Para Boauvoir, o tornar-se mulher dar-se no campo da cultura, ou seja, das práticas sociais, e não no código genético. A determinação biológica do masculino e do feminino vai sendo ressignificada por ações, atitudes, comportamentos, leis, espaços, territórios cartografados pelos homens/mulheres em suas vivências. Espaços e fronteiras que delimitam e autorizam acessos e definem interdições e impedimentos.

É também no campo da cultura que se gesta a naturalização e a essencialização dessas diferenças, num movimento de inversão onde o que é criação e/ou invenção humana torna-se natureza. Assim, é inerente a “natureza feminina” (outra fala que me causa náuseas políticas) a delicadeza, o cuidado, a gentileza. 

Discursos que escondem regras da prática discursiva onde o que é dito, nem sempre expressa suas intencionalidades ou escancara suas autorias ou lugares políticos.

Como nos lembra outro filósofo francês, Michel Foucault, os discursos, traduzidos em falas, leis, práticas, comportamentos, concepções, teorias, representam um conjunto de regras que se forjam nas arenas de lutas onde poderes, saberes, dizeres se instituem, são fincados e extirpados no compasso da produção de objetos, coisas, palavras, línguas, imagens, vozes, silêncios.

Assim, o ser mulher é uma invenção da cultura, sendo moldada, talhada, descrita em práticas e códigos religiosos, em trocas e intercâmbios econômicos, em saliências e reentrâncias, em côncavos e convexos, em aproximações e dissidências. Em anuências e consentimentos. Em afetos e violências.

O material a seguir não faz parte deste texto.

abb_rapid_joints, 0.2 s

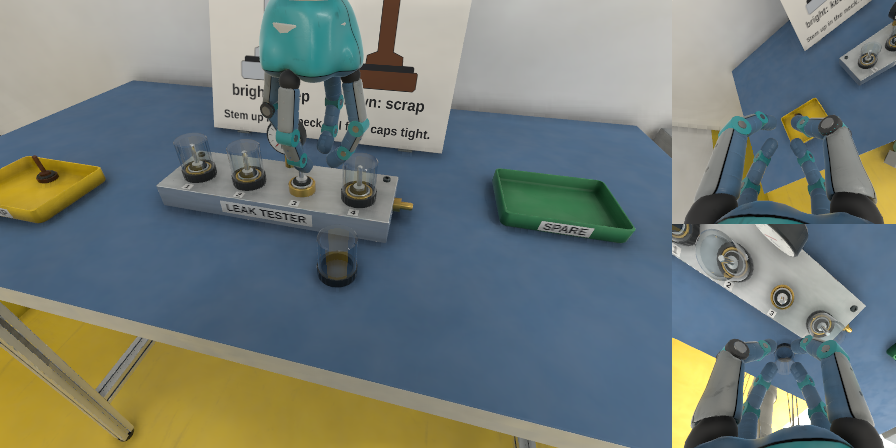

Portanto, como se inventa o feminino na tradução do delicado, do gentil, do cuidado, a reelaboração dessa “essência” dar-se no território das práticas e experiências dos humanos, em suas interrelações cotidianas. Práticas que, nos nossos tempos, podem ser designadas por vivências feministas.

Assim, meu ouvido cultural, social, político, engendrado na experiência feminista entra em ebulição quando as falas repetidas na solenidade de posse reverbera em tímpanos, tons e sons, nem sempre “geniais”.